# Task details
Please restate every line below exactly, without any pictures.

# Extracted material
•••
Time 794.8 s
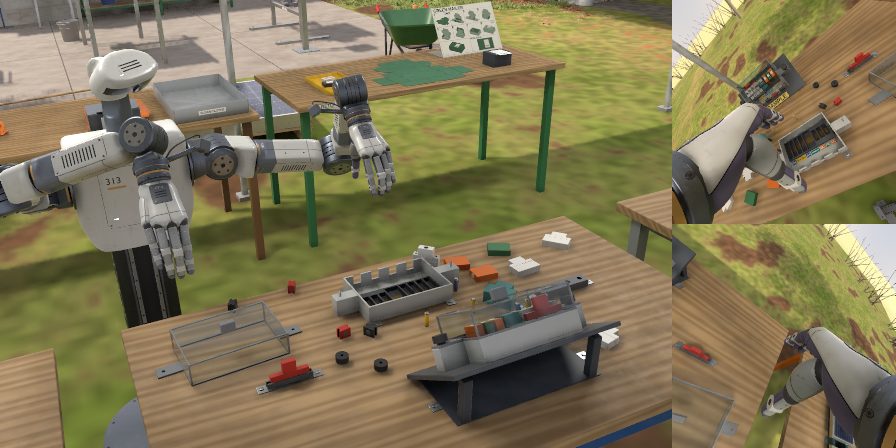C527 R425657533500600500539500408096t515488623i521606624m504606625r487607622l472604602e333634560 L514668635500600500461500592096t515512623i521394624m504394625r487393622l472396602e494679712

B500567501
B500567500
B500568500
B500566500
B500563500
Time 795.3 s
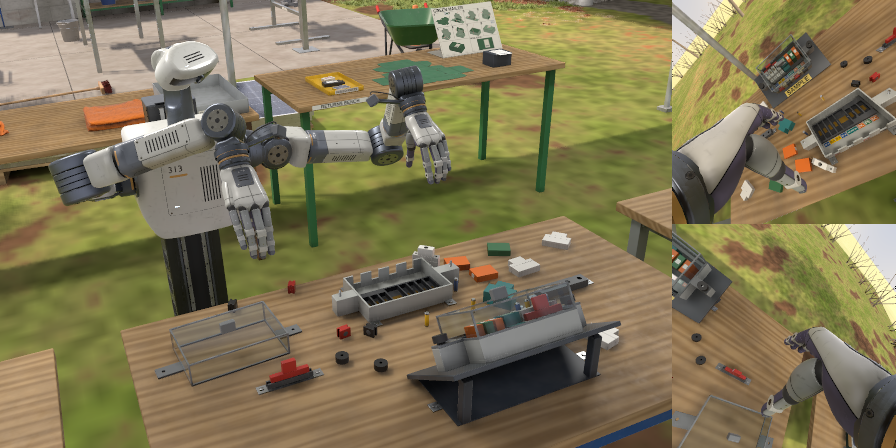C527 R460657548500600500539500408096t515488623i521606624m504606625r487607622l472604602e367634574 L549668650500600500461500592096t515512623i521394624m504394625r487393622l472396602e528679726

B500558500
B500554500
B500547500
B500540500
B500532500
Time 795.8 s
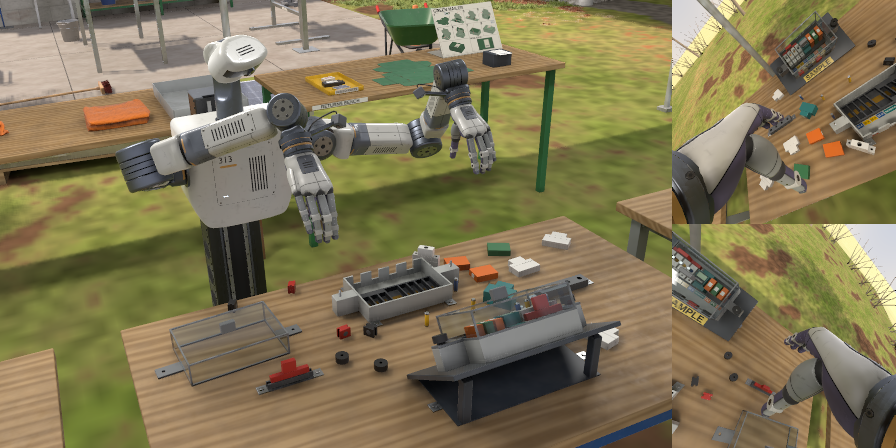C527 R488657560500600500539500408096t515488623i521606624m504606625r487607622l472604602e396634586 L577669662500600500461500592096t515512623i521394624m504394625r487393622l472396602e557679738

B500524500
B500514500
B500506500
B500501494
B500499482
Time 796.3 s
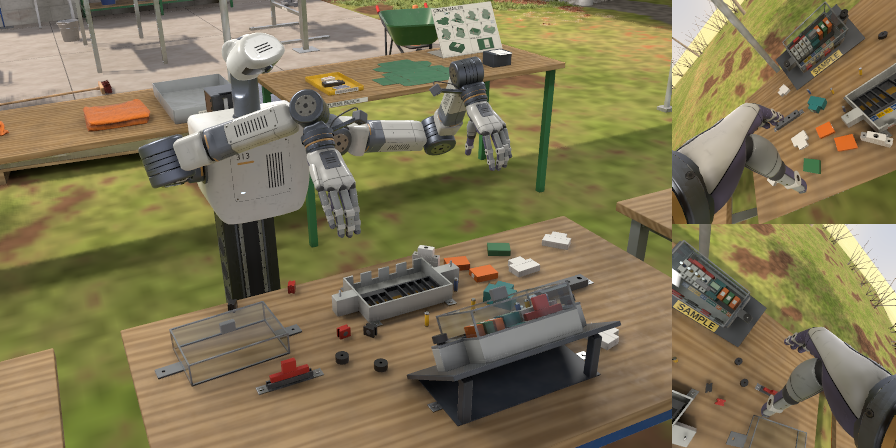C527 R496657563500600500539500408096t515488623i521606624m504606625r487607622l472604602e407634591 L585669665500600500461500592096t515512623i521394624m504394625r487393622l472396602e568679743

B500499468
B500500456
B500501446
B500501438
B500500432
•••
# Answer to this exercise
Time 794.8 s
C527 R425657533500600500539500408096t515488623i521606624m504606625r487607622l472604602e333634560 L514668635500600500461500592096t515512623i521394624m504394625r487393622l472396602e494679712

B500567501
B500567500
B500568500
B500566500
B500563500
Time 795.3 s
C527 R460657548500600500539500408096t515488623i521606624m504606625r487607622l472604602e367634574 L549668650500600500461500592096t515512623i521394624m504394625r487393622l472396602e528679726

B500558500
B500554500
B500547500
B500540500
B500532500
Time 795.8 s
C527 R488657560500600500539500408096t515488623i521606624m504606625r487607622l472604602e396634586 L577669662500600500461500592096t515512623i521394624m504394625r487393622l472396602e557679738

B500524500
B500514500
B500506500
B500501494
B500499482
Time 796.3 s
C527 R496657563500600500539500408096t515488623i521606624m504606625r487607622l472604602e407634591 L585669665500600500461500592096t515512623i521394624m504394625r487393622l472396602e568679743

B500499468
B500500456
B500501446
B500501438
B500500432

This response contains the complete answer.